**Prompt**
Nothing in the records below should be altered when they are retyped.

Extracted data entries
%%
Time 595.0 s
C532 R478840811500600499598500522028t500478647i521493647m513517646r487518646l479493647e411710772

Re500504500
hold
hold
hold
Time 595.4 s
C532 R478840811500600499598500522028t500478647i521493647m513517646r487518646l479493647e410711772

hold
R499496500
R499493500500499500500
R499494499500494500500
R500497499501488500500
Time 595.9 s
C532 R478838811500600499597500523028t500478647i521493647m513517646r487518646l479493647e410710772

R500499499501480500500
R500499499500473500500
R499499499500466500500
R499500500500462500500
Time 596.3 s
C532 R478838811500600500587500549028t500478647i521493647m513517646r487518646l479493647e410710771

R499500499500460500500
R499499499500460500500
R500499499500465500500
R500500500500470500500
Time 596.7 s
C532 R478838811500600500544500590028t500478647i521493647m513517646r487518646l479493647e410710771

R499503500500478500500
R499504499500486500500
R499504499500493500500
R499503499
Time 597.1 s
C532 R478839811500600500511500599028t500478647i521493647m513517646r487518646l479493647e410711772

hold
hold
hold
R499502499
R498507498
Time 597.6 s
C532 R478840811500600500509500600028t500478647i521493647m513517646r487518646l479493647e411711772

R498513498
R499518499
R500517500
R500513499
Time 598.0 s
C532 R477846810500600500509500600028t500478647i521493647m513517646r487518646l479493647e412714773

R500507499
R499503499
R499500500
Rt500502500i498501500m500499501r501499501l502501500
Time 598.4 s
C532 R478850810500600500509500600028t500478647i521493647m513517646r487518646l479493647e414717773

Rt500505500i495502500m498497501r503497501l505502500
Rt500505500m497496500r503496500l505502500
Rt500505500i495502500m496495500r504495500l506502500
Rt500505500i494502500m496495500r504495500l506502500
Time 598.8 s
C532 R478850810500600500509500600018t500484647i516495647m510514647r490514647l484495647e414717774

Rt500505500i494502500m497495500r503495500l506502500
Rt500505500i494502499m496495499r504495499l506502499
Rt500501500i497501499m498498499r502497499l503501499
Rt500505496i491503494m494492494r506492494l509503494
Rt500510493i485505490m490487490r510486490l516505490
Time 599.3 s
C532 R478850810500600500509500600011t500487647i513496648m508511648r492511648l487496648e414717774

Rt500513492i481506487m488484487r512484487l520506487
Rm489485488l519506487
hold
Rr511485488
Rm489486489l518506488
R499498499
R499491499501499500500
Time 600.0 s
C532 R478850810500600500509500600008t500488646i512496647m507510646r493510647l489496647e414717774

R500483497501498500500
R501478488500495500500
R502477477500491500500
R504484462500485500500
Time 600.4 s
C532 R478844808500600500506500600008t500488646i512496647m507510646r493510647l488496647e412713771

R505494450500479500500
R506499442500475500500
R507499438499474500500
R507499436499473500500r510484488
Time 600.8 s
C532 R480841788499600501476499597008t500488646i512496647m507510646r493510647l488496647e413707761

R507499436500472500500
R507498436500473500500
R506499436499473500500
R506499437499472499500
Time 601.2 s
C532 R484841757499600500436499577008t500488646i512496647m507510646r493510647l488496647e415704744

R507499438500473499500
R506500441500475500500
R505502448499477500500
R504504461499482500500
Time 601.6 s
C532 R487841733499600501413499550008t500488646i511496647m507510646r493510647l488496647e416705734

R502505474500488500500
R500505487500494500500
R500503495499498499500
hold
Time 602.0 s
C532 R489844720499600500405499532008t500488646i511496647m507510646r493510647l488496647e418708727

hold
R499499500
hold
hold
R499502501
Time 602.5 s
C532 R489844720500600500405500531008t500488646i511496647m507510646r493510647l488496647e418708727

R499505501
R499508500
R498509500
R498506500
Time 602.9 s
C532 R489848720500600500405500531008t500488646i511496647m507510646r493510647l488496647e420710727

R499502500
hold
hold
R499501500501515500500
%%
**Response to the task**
Time 595.0 s
C532 R478840811500600499598500522028t500478647i521493647m513517646r487518646l479493647e411710772

Re500504500
hold
hold
hold
Time 595.4 s
C532 R478840811500600499598500522028t500478647i521493647m513517646r487518646l479493647e410711772

hold
R499496500
R499493500500499500500
R499494499500494500500
R500497499501488500500
Time 595.9 s
C532 R478838811500600499597500523028t500478647i521493647m513517646r487518646l479493647e410710772

R500499499501480500500
R500499499500473500500
R499499499500466500500
R499500500500462500500
Time 596.3 s
C532 R478838811500600500587500549028t500478647i521493647m513517646r487518646l479493647e410710771

R499500499500460500500
R499499499500460500500
R500499499500465500500
R500500500500470500500
Time 596.7 s
C532 R478838811500600500544500590028t500478647i521493647m513517646r487518646l479493647e410710771

R499503500500478500500
R499504499500486500500
R499504499500493500500
R499503499
Time 597.1 s
C532 R478839811500600500511500599028t500478647i521493647m513517646r487518646l479493647e410711772

hold
hold
hold
R499502499
R498507498
Time 597.6 s
C532 R478840811500600500509500600028t500478647i521493647m513517646r487518646l479493647e411711772

R498513498
R499518499
R500517500
R500513499
Time 598.0 s
C532 R477846810500600500509500600028t500478647i521493647m513517646r487518646l479493647e412714773

R500507499
R499503499
R499500500
Rt500502500i498501500m500499501r501499501l502501500
Time 598.4 s
C532 R478850810500600500509500600028t500478647i521493647m513517646r487518646l479493647e414717773

Rt500505500i495502500m498497501r503497501l505502500
Rt500505500m497496500r503496500l505502500
Rt500505500i495502500m496495500r504495500l506502500
Rt500505500i494502500m496495500r504495500l506502500
Time 598.8 s
C532 R478850810500600500509500600018t500484647i516495647m510514647r490514647l484495647e414717774

Rt500505500i494502500m497495500r503495500l506502500
Rt500505500i494502499m496495499r504495499l506502499
Rt500501500i497501499m498498499r502497499l503501499
Rt500505496i491503494m494492494r506492494l509503494
Rt500510493i485505490m490487490r510486490l516505490
Time 599.3 s
C532 R478850810500600500509500600011t500487647i513496648m508511648r492511648l487496648e414717774

Rt500513492i481506487m488484487r512484487l520506487
Rm489485488l519506487
hold
Rr511485488
Rm489486489l518506488
R499498499
R499491499501499500500
Time 600.0 s
C532 R478850810500600500509500600008t500488646i512496647m507510646r493510647l489496647e414717774

R500483497501498500500
R501478488500495500500
R502477477500491500500
R504484462500485500500
Time 600.4 s
C532 R478844808500600500506500600008t500488646i512496647m507510646r493510647l488496647e412713771

R505494450500479500500
R506499442500475500500
R507499438499474500500
R507499436499473500500r510484488
Time 600.8 s
C532 R480841788499600501476499597008t500488646i512496647m507510646r493510647l488496647e413707761

R507499436500472500500
R507498436500473500500
R506499436499473500500
R506499437499472499500
Time 601.2 s
C532 R484841757499600500436499577008t500488646i512496647m507510646r493510647l488496647e415704744

R507499438500473499500
R506500441500475500500
R505502448499477500500
R504504461499482500500
Time 601.6 s
C532 R487841733499600501413499550008t500488646i511496647m507510646r493510647l488496647e416705734

R502505474500488500500
R500505487500494500500
R500503495499498499500
hold
Time 602.0 s
C532 R489844720499600500405499532008t500488646i511496647m507510646r493510647l488496647e418708727

hold
R499499500
hold
hold
R499502501
Time 602.5 s
C532 R489844720500600500405500531008t500488646i511496647m507510646r493510647l488496647e418708727

R499505501
R499508500
R498509500
R498506500
Time 602.9 s
C532 R489848720500600500405500531008t500488646i511496647m507510646r493510647l488496647e420710727

R499502500
hold
hold
R499501500501515500500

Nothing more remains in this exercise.